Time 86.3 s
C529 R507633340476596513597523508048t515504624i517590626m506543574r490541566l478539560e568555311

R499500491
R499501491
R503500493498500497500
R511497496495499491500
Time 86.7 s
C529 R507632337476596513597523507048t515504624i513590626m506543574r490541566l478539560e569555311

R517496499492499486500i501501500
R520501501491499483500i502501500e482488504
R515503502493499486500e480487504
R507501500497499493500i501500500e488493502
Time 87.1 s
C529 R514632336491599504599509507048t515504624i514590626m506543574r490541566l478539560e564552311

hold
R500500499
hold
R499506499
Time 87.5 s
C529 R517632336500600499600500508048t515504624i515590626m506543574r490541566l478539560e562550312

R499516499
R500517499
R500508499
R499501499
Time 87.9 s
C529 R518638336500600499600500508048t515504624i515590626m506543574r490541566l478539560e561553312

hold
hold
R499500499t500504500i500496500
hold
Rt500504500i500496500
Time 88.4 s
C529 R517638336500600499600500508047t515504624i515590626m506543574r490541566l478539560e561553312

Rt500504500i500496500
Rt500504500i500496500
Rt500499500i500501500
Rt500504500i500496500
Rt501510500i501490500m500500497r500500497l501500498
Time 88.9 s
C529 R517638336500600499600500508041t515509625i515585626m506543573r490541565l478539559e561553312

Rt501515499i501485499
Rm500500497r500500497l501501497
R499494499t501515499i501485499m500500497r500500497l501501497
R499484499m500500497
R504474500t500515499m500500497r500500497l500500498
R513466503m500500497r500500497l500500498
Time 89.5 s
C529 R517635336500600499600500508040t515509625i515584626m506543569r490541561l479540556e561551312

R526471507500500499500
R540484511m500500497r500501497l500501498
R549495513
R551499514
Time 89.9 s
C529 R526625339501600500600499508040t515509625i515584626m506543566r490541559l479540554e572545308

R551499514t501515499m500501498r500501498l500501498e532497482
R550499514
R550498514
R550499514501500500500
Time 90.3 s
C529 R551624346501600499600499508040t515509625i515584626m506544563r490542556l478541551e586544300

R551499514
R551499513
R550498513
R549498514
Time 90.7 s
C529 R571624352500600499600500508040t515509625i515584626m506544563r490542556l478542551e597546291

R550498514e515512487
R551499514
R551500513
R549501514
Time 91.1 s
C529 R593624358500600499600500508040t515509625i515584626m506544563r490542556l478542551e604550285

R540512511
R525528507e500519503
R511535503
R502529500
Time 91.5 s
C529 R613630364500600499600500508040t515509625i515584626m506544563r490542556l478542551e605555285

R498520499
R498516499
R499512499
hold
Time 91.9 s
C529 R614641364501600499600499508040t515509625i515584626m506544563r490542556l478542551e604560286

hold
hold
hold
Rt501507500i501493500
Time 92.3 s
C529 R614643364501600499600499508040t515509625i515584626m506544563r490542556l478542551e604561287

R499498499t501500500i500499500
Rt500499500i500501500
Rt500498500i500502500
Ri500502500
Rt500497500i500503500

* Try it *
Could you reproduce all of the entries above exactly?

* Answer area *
Time 86.3 s
C529 R507633340476596513597523508048t515504624i517590626m506543574r490541566l478539560e568555311

R499500491
R499501491
R503500493498500497500
R511497496495499491500
Time 86.7 s
C529 R507632337476596513597523507048t515504624i513590626m506543574r490541566l478539560e569555311

R517496499492499486500i501501500
R520501501491499483500i502501500e482488504
R515503502493499486500e480487504
R507501500497499493500i501500500e488493502
Time 87.1 s
C529 R514632336491599504599509507048t515504624i514590626m506543574r490541566l478539560e564552311

hold
R500500499
hold
R499506499
Time 87.5 s
C529 R517632336500600499600500508048t515504624i515590626m506543574r490541566l478539560e562550312

R499516499
R500517499
R500508499
R499501499
Time 87.9 s
C529 R518638336500600499600500508048t515504624i515590626m506543574r490541566l478539560e561553312

hold
hold
R499500499t500504500i500496500
hold
Rt500504500i500496500
Time 88.4 s
C529 R517638336500600499600500508047t515504624i515590626m506543574r490541566l478539560e561553312

Rt500504500i500496500
Rt500504500i500496500
Rt500499500i500501500
Rt500504500i500496500
Rt501510500i501490500m500500497r500500497l501500498
Time 88.9 s
C529 R517638336500600499600500508041t515509625i515585626m506543573r490541565l478539559e561553312

Rt501515499i501485499
Rm500500497r500500497l501501497
R499494499t501515499i501485499m500500497r500500497l501501497
R499484499m500500497
R504474500t500515499m500500497r500500497l500500498
R513466503m500500497r500500497l500500498
Time 89.5 s
C529 R517635336500600499600500508040t515509625i515584626m506543569r490541561l479540556e561551312

R526471507500500499500
R540484511m500500497r500501497l500501498
R549495513
R551499514
Time 89.9 s
C529 R526625339501600500600499508040t515509625i515584626m506543566r490541559l479540554e572545308

R551499514t501515499m500501498r500501498l500501498e532497482
R550499514
R550498514
R550499514501500500500
Time 90.3 s
C529 R551624346501600499600499508040t515509625i515584626m506544563r490542556l478541551e586544300

R551499514
R551499513
R550498513
R549498514
Time 90.7 s
C529 R571624352500600499600500508040t515509625i515584626m506544563r490542556l478542551e597546291

R550498514e515512487
R551499514
R551500513
R549501514
Time 91.1 s
C529 R593624358500600499600500508040t515509625i515584626m506544563r490542556l478542551e604550285

R540512511
R525528507e500519503
R511535503
R502529500
Time 91.5 s
C529 R613630364500600499600500508040t515509625i515584626m506544563r490542556l478542551e605555285

R498520499
R498516499
R499512499
hold
Time 91.9 s
C529 R614641364501600499600499508040t515509625i515584626m506544563r490542556l478542551e604560286

hold
hold
hold
Rt501507500i501493500
Time 92.3 s
C529 R614643364501600499600499508040t515509625i515584626m506544563r490542556l478542551e604561287

R499498499t501500500i500499500
Rt500499500i500501500
Rt500498500i500502500
Ri500502500
Rt500497500i500503500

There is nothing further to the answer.